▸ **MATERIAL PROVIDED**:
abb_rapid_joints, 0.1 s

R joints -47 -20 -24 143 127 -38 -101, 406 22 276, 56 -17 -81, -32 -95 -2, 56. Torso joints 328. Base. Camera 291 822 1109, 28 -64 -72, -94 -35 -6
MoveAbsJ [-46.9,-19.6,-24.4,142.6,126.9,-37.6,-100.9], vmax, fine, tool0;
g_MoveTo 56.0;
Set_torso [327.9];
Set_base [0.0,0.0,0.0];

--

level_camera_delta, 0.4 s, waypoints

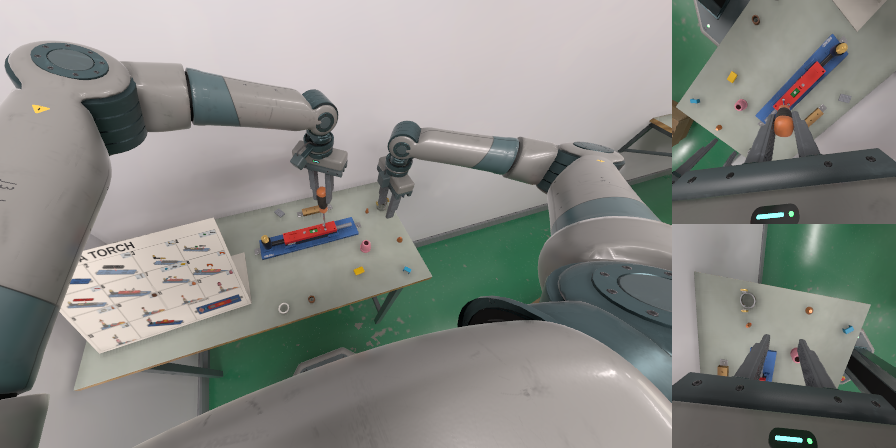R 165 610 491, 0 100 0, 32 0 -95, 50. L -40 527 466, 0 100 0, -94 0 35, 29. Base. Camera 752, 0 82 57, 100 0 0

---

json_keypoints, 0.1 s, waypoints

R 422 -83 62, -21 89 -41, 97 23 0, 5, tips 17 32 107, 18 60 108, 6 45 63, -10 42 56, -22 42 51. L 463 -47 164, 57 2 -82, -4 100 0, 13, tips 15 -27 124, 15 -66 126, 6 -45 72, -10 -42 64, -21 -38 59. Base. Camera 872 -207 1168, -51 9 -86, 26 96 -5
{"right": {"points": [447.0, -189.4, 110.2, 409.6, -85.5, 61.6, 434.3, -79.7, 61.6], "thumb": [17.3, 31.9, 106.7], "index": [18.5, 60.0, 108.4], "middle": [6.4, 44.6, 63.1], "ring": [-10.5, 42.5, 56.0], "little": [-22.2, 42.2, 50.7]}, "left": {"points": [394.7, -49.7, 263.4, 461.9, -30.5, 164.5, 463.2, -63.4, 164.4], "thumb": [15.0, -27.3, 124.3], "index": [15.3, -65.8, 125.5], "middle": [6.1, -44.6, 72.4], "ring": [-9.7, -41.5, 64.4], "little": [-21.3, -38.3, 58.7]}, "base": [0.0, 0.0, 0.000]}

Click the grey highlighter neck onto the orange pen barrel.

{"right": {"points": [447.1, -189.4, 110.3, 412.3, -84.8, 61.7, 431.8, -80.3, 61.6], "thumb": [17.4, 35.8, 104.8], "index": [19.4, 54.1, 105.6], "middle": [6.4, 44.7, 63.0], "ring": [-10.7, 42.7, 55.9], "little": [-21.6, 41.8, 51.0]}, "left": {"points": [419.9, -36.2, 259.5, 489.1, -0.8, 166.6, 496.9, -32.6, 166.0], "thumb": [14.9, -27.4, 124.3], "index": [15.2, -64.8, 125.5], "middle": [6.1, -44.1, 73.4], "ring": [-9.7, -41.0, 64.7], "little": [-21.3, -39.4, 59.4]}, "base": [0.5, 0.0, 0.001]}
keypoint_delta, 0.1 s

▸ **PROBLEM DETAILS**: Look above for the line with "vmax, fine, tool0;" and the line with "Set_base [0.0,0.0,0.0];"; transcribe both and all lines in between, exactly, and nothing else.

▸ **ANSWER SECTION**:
MoveAbsJ [-46.9,-19.6,-24.4,142.6,126.9,-37.6,-100.9], vmax, fine, tool0;
g_MoveTo 56.0;
Set_torso [327.9];
Set_base [0.0,0.0,0.0];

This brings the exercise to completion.